The Blackest Night storyline continues in this separate three issue mini-series entitled Blackest Night: Batman.  This series will focus on the Black Lanterns going after the deceased relatives a various Bat-family members.  As I mentioned in my review for Blackest Night #2 , this first issue also focuses on Boston Brand - Deadman and his physical body being resurrected into a Black Lantern.  Writer Peter Tomasi does a good job here, but I have to give him some negative points on this one because of the way he writes the character of Damian Wayne - Robin.  If you’ve been reading Grant Morrison’s Batman and Robin, Morrison portrays Damian as a major jerk.  Judd Winick follows Morrison’s lead, but has toned it down a bit over in his stories in Batman, but the jerk personality of Damian is thrown completely out the window here in Tomasi’s version of the character.  There’s no arrogance; no snide comments about Dick not being the real Batman, nothing.  Instead we get a character who if you picked up this issue without knowing what has happened over the past few months, you would think that this new Robin is more along the lines of Tim Drake.

With that being said, the story is still very good in my opinion.  It opens up with Batman (Dick Grayson) and Robin at the graves of Bruce Wayne and his parents, Thomas and Martha.  As we all know, Black Hand went to Bruce’s grave and took his skull for some unknown reason.  The caskets of Thomas and Martha have also been dug up, but their remains have not been resurrected into Black Lanterns.  In this scene, Tomasi’s makes his first mistake of writing Damian out of character as Damian shows genuine feeling of sadness as he sees the bodies of his grandparents.  He’s so distraught that he can’t bear to pick up their bodies as Dick decides to remove them from their graves to a safer location.  The Damian that we see in Batman and Robin probably wouldn’t care much for the bodies of people he didn’t know - even if they are related to him.  He’d probably say something like let’s toss ‘em back in the hole and let’s go.

The story switches to Deadman as we see the full moment of when his body is resurrected into a Black Lantern.  He tries to possess it the way he can possess living people’s bodies, but to no avail.  The Black Lantern flies away and Deadman goes off as well to look for some help. 

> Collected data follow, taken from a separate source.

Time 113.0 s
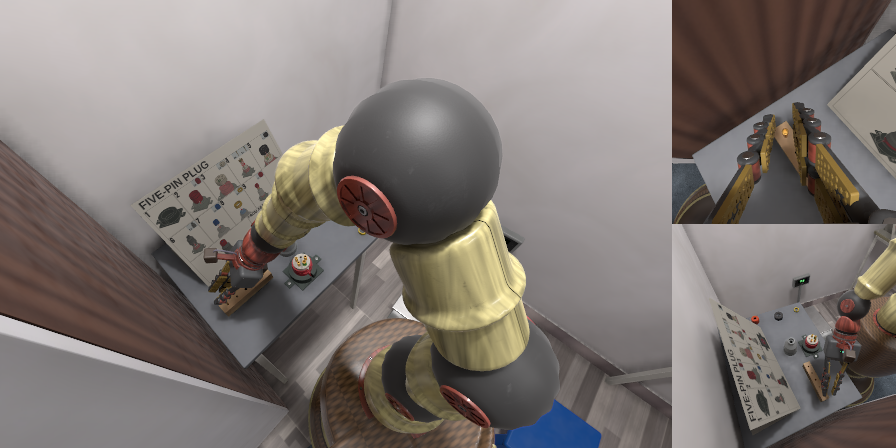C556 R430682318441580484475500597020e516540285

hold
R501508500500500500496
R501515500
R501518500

Other bodies are taken over by Black Lanterns as we see the bodies of deceased Bat-villains get resurrected as well.  We see The Ventriloquist, KGB Beast, Magpie, and others rise from their caskets.  One of the other villains is Deacon Joseph Blackfire who was the main villain in the classic Batman mini-series The Cult.  If you’ve haven’t read this story, get a copy of the trade.  It still holds up and is in my opinion one of the best Batman stories ever.

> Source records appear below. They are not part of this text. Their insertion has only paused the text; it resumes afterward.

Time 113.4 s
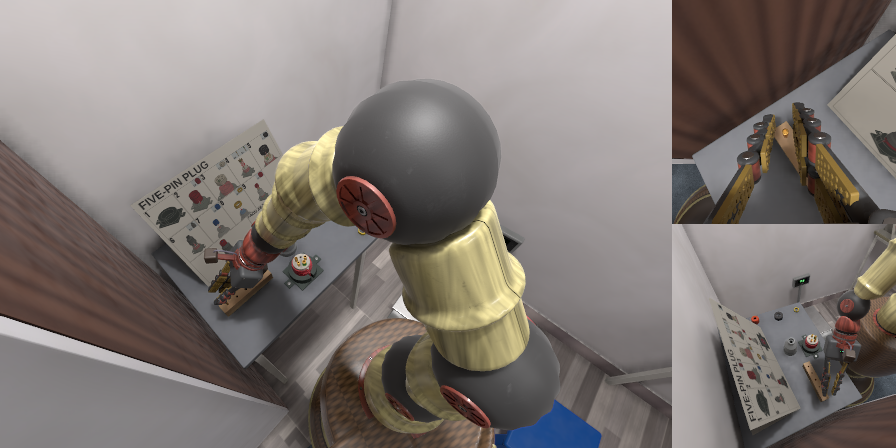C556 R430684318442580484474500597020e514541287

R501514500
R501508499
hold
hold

As Batman and Robin are driving through Gotham, Deadman jumps into Batman’s body.  As he does, he realizes that Bruce Wayne is dead and Dick Grayson is now Batman.  Robin realizes that something has taken over Batman and begins trying to punch it out of Batman.  Deadman tries to explain to them what’s going on with the Black Lanterns.  To stop Robin from beating him up, Deadman jumps into him.  Dick is conscious of what the situation is and he and Deadman as Robin head to the cemetery, but it’s too late.  The Black Lanterns have taken over the dead bodies of Dick Grayson’s parents as well as the bodies of former Robin’s (Tim Drake) parents.

Dick contacts Tim in Paris and informs him about what has happened, which Tim responds that he is on his way.  The final page shows Batman and Robin along with Deadman staring at the Bat-Signal in the air.  The signal has been cracked and the outlines of several bodies lay on top of it.

A good story with some great artwork by Ardian Syaf.  My only problem, as I mentioned, is the way Tomasi portrayed the character Damian Wayne.  The cover to this issue was done by one of my all-time favorites Andy Kubert.  Why DC doesn’t put him on a monthly book is a complete mystery to me.  Check out his work on the two-part story “Whatever Happened to the Caped Crusader?”  I also suggest checking out the work he did with Mark Waid on Captain America in the 90s.  Classic!  I like that Boston Brand is a part of this storyline.  I hope he has a bigger part in the main series.  If not, maybe a solo series?

Blackest Night is rocking and rolling people.  Check it out!